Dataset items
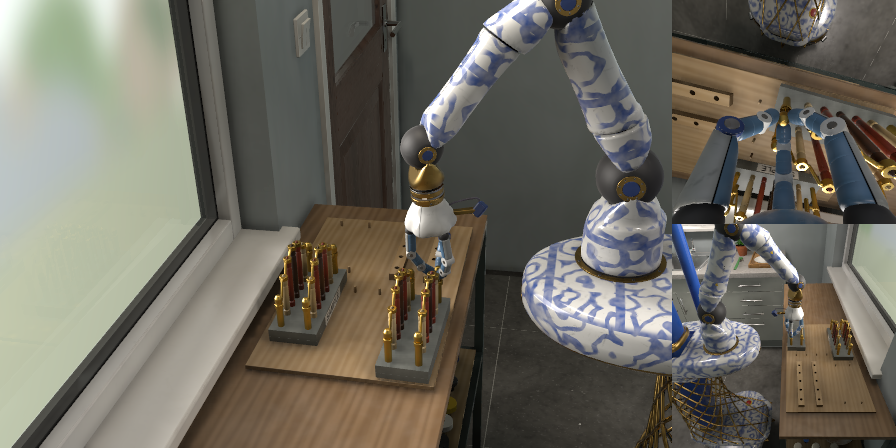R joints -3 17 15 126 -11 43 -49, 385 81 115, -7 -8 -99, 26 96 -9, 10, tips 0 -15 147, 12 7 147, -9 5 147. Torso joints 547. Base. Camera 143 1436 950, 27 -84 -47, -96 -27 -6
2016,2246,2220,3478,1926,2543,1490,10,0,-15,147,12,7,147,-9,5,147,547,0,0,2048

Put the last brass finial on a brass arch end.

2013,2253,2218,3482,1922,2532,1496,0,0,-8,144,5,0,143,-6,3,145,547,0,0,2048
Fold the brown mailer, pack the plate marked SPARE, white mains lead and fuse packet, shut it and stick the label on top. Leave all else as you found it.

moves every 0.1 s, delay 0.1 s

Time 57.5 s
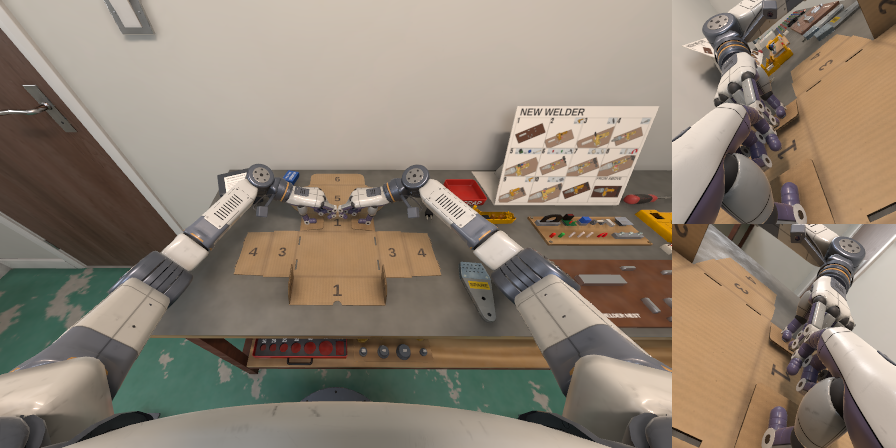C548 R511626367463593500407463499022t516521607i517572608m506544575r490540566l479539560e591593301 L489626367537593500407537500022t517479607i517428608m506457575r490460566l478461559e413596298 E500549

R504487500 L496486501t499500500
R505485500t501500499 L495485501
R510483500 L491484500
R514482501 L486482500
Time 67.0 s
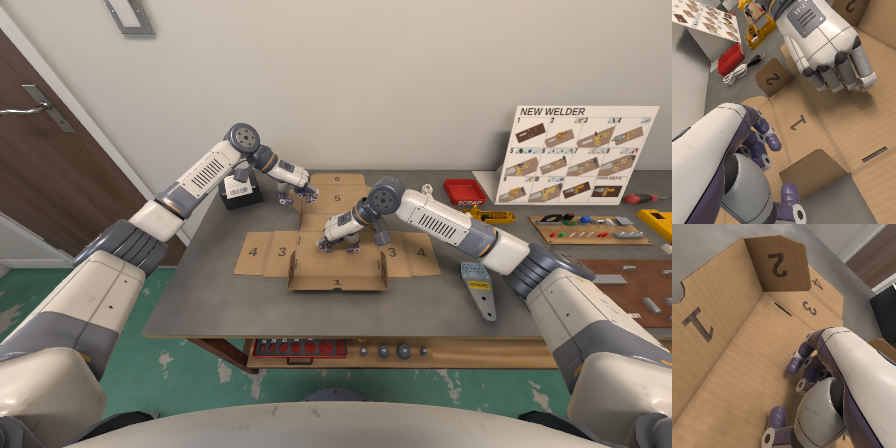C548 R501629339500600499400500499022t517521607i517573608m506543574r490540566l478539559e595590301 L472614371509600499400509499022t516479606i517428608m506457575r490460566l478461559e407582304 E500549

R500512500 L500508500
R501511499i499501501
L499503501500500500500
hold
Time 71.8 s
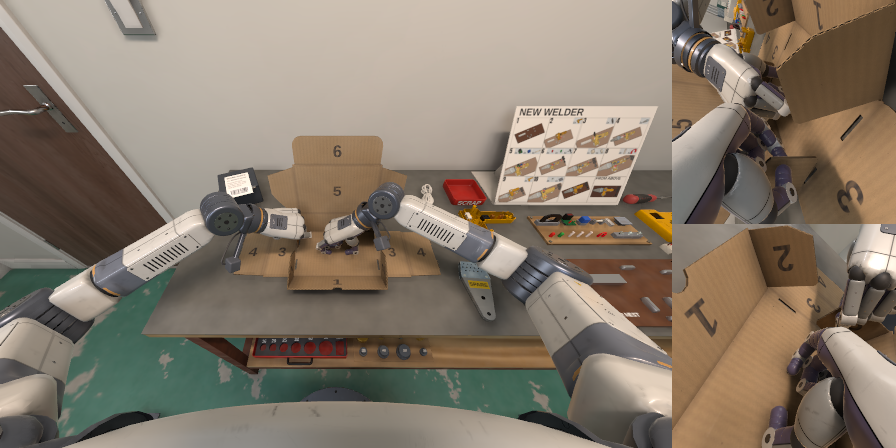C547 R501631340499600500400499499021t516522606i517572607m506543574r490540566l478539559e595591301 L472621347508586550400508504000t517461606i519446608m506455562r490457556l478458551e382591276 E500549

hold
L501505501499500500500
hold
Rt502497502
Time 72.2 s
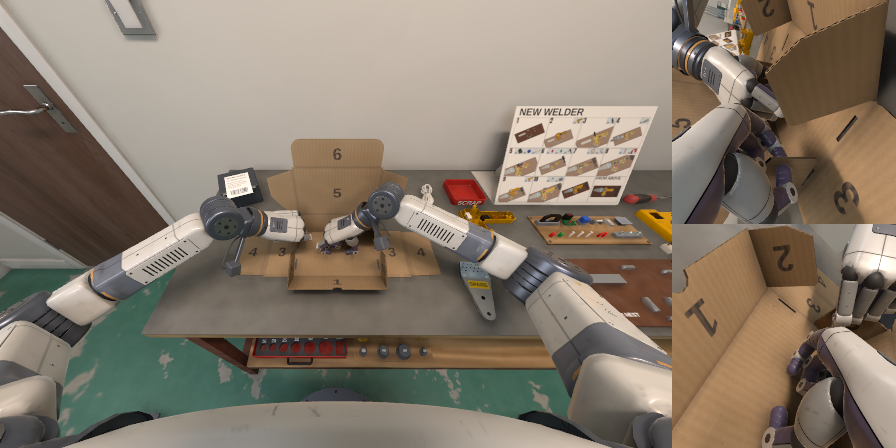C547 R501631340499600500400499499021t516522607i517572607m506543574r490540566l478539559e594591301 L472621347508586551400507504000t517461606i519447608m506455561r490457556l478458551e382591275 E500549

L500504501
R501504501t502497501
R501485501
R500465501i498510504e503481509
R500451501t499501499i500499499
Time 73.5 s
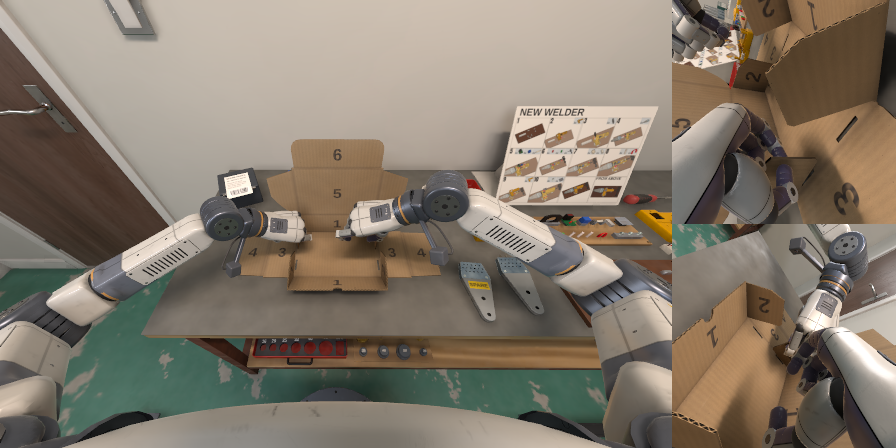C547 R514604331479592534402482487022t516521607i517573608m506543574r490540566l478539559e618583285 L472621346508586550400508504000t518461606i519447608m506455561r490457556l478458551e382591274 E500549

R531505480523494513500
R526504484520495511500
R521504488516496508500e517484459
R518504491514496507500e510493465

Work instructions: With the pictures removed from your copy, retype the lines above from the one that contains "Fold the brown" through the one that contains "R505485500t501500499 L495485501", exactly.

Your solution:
Fold the brown mailer, pack the plate marked SPARE, white mains lead and fuse packet, shut it and stick the label on top. Leave all else as you found it.

moves every 0.1 s, delay 0.1 s

Time 57.5 s
C548 R511626367463593500407463499022t516521607i517572608m506544575r490540566l479539560e591593301 L489626367537593500407537500022t517479607i517428608m506457575r490460566l478461559e413596298 E500549

R504487500 L496486501t499500500
R505485500t501500499 L495485501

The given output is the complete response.